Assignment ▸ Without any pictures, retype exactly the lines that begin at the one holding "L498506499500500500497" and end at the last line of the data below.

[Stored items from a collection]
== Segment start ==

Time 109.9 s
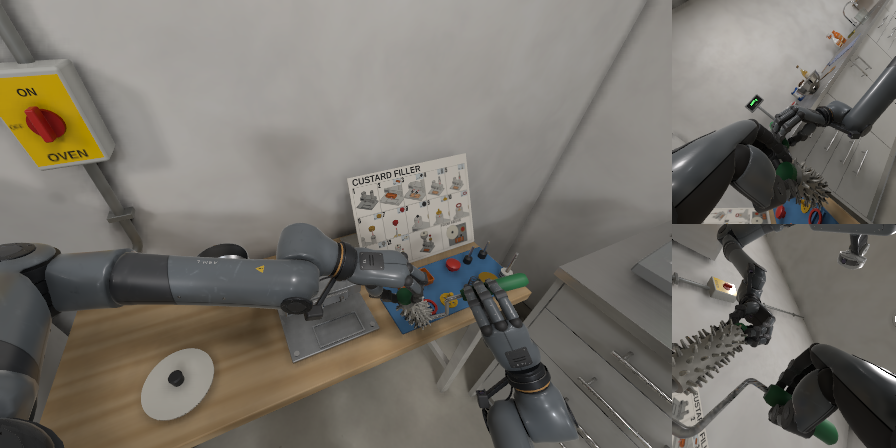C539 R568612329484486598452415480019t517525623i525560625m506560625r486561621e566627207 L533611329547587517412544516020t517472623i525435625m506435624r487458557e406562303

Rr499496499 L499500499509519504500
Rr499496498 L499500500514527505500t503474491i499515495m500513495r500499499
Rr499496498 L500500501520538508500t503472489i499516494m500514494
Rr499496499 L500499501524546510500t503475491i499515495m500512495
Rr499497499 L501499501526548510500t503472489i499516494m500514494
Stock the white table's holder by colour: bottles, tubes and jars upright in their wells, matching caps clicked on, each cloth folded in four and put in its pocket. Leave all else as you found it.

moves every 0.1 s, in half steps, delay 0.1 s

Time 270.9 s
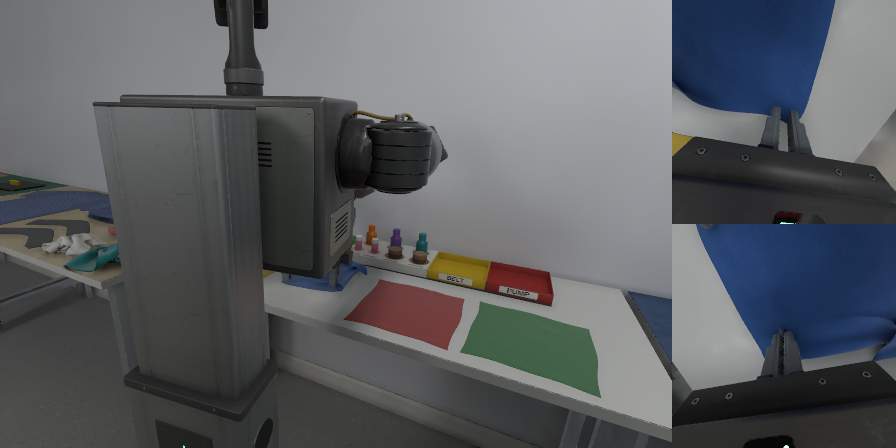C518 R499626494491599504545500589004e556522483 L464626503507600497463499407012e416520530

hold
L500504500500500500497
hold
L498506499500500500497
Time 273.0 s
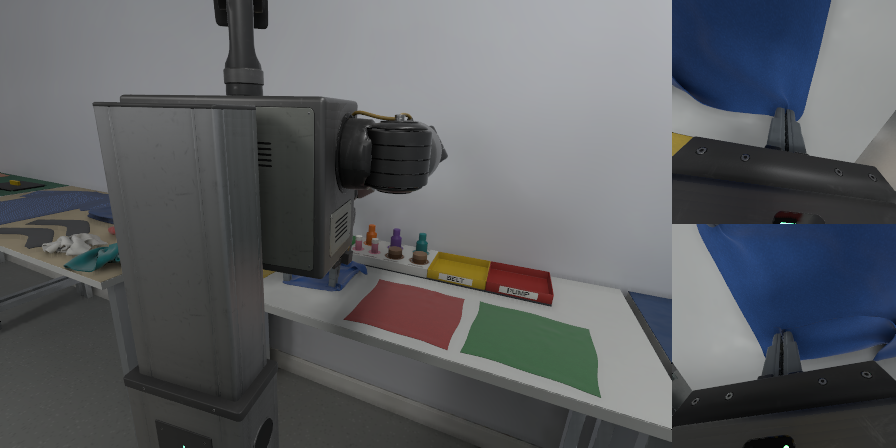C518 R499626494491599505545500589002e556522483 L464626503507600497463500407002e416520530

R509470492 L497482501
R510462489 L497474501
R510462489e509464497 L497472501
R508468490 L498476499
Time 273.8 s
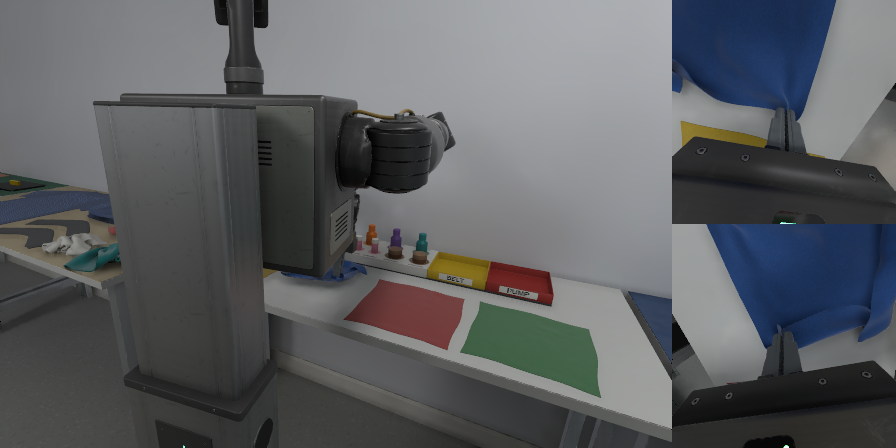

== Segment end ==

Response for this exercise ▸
L498506499500500500497
Time 273.0 s
C518 R499626494491599505545500589002e556522483 L464626503507600497463500407002e416520530

R509470492 L497482501
R510462489 L497474501
R510462489e509464497 L497472501
R508468490 L498476499
Time 273.8 s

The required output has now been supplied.